3. Step 3 - Allocate as much as possible:

  • Begin allocating units from the highest penalty cell while respecting the supply and demand constraints.
  • If either the corresponding row or column is exhausted (supply/demand becomes zero), cross out the row or column and proceed to the next highest penalty.

4. Step 4 - Update Penalties:

  • Recalculate the penalties for the remaining rows and columns.
  • If a row or column is crossed out, ignore it while calculating penalties.

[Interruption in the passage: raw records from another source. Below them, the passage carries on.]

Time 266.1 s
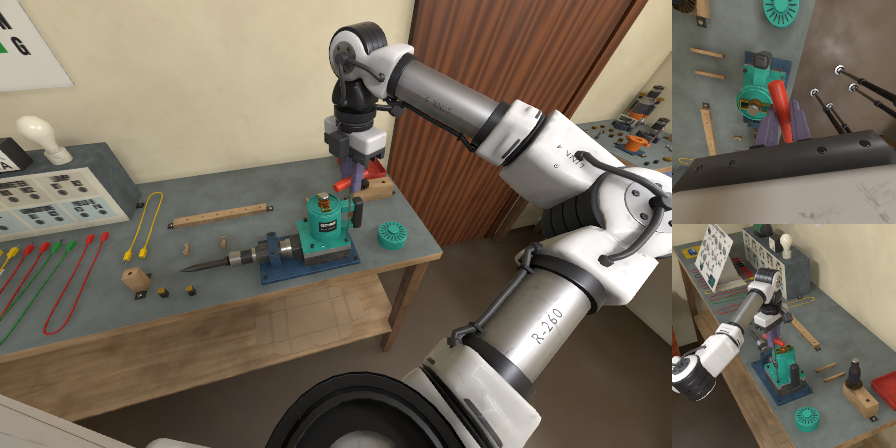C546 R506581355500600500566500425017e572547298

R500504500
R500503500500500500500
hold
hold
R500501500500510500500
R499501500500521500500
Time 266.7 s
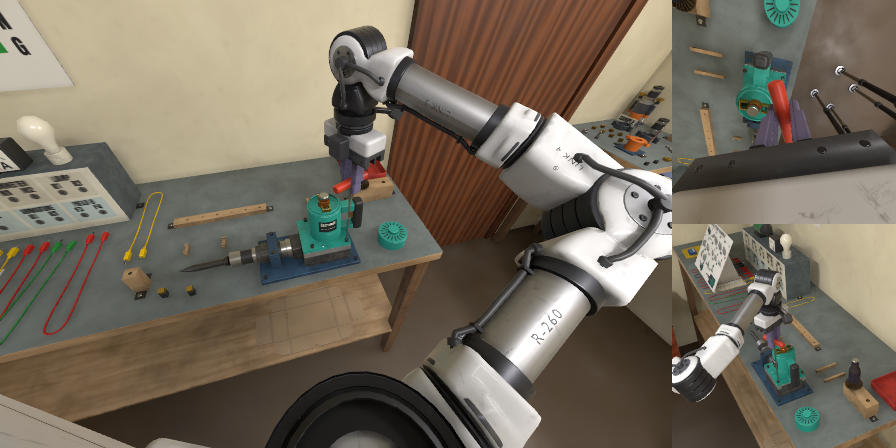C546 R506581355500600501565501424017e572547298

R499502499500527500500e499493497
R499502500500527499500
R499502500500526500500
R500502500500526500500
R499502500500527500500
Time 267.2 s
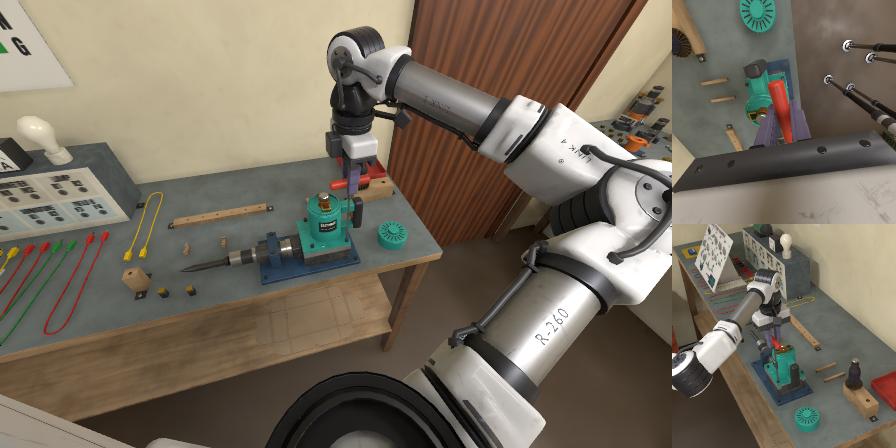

5. Step 5 - Repeat Steps 2 to 4:

  • Continue the process until all supplies and demands are fully satisfied.

Final Solution:

After obtaining the initial solution using Vogel's Approximation Method, we need to check if it is feasible and optimal. The initial solution is feasible if the total supply matches the total demand, and no cell is left unallocated. To check optimality, we can use various methods like the Northwest Corner Method, Least Cost Method, or MODI (Modified Distribution) method.

If the initial solution is not optimal, we can improve it iteratively using methods like the Stepping Stone Method or UV Method. These methods involve transferring units from one allocated cell to another while maintaining supply and demand constraints until an optimal solution is reached.

To summarize, the steps to obtain the final solution are:

1. Use Vogel's Approximation Method to find an initial feasible solution.

2. Check the feasibility of the initial solution.

3. If the initial solution is not optimal, apply an improvement method (e.g., Stepping Stone Method) to iteratively improve the solution.

5. Repeat the improvement process until an optimal solution is reached, where the total transportation cost is minimized.

Once the final solution is obtained, it represents the optimal transportation plan, and the values in the cells of the transportation table indicate the quantities to be transported from sources to destinations, resulting in minimum total transportation cost.